474 bytes added, 07:26, 6 May 2017
Different Impacts of the Black Death
The Black Death had substantially different impact on populations and exacerbated social change in many regions. In Western Europe, where populations were generally higher prior to the Black Death, the reduction of population made the remaining peasants and workers better able to negotiate higher wages. Revolts and rebellions occurred after the plague, but it uliatemly helped lead to major social changes. It also led to the death of some of the nobility. Law changes to inheritance, allowing women in particular to inherit, led to gradual gender changes. Greater power to serfs as their wages went up also helped, in the long-term, to finally finish serfdom in Western Europe. In effect, the Black Death helped to liberate societies as more power was given to peasants and laborers.
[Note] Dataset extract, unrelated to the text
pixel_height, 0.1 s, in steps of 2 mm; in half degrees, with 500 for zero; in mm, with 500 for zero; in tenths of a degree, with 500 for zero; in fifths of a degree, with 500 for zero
In Eastern Europe, it had the opposite effect of strengthening serfdom. In this case, population densities were much lower, thus revolts that followed the Black Death were less common. Upper classes simply reinforced their power through laws that tied workers to land and limited their wages and power. Revolts by the peasants only became a major problem in the 16th through the 19th centuries, where only during the 1800s was serfdom finished removed in Eastern Europe. While two different types of European economic and political systems began to emerge after the Black Death, in the Middle East a different outcome occurred. First, cities that were very populated, such as Cairo and Mosul, diminished greatly in population, leading to a de-urbanization in the Near East that took a long time to recover from. In fact, it was not until the 20th century that some cities and regions in the Middle East reached their Medieval population levels.